Went with a gang of friends to Pune for 2 days for a management simulation game conducted by AIMA. The event happened at Singhad Institute of Management in a serene village called Kondhwa outside Pune. So, we started from Mumbai on Monday evening by the Deccan Queen. The train has a number of firsts and onlys to its credit, like
The first train to be certified ISO 9000 in India.
The only train with a cafeteria, where you can actually sit and have food as you do in a hotel.
The route between Mumbai and Pune is one of the most beautiful ones in India, as far as I have travelled, where the tracks cut across the Western Ghats. During monsoon, which it was this week, it offers you some breathtaking views of valley, waterfalls and mountains all in fresh green. The added pleasure of travelling by the Deccan Queen is that you can enjoy all this as you relish your cutlet and coffee as you do in a bakery down the street.
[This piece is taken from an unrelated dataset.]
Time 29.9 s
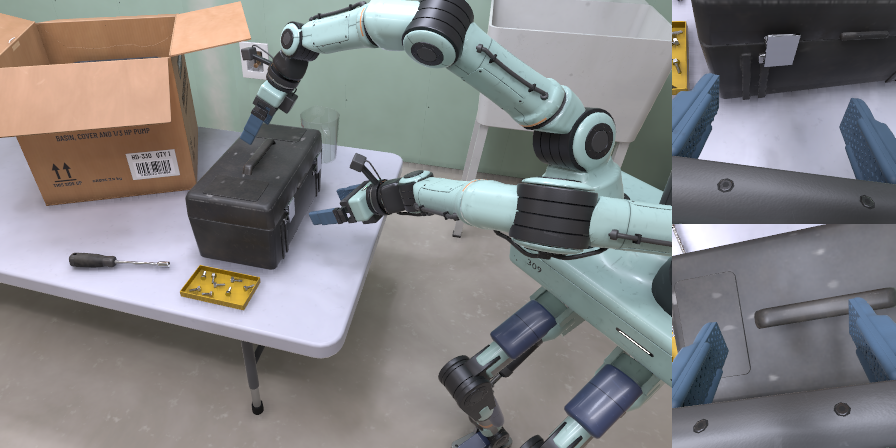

The game was conducted by AIMA on a software that they have developed called Chanakya. The software was robust. There was not a glitch in it throughout the 2 days that we played. The game was a board room simulator in which there were 4 members per team and each had to play the role as a CEO, CFO, COO and CMO.
Each four member team was a company. In each group there were 8 teams, which made it essentially as 8 companies competing for the same market. We had to take decisions on the operations, marketing and financial aspects each quarter, and the game was played over 5 quarters.
The winning criteria was the book value per share, which made the way you managed your finances more crucial than the way you invested in technology, produced efficiently or marketed the product. This winning criteria, made the reading of the seemingly simple Balance sheet, Income statement and the cash flow critical after every quarter. We felt that we should have had one of the CAs from our class in our team as they would have helped us in reading these statements in a jiffy.
The game helped us realise, at least now, how much of financial accounting had been misunderstood by us. We made a stupid mistake of not issuing equity shares during the 2nd quarter of the game when the chance came our way and hence not capitalising the share premium into the reserves and surplus, which would have improved our book value. This made us go from 3rd to 8th rank after round 2, the end of day 1.
The next day, we had to play 3 more rounds and somehow jump from 8th to the 4 th position to scrape through to the next round. We did play a little better on day 2 than on day 1, and managed to move from 8 to 6 to 5 and stayed at 5.
Of the 8 teams from NM, one managed to get to the regional finals and they have also ended up being the regional winners, who will play in the national finals at Coimbatore in October. Hope they win at Coimbatore and become the national champions.
Overall, it was a great learning that made us realise that small decisions that you make in the board room has a significant impact on the company, which makes business seem simple yet remain complex.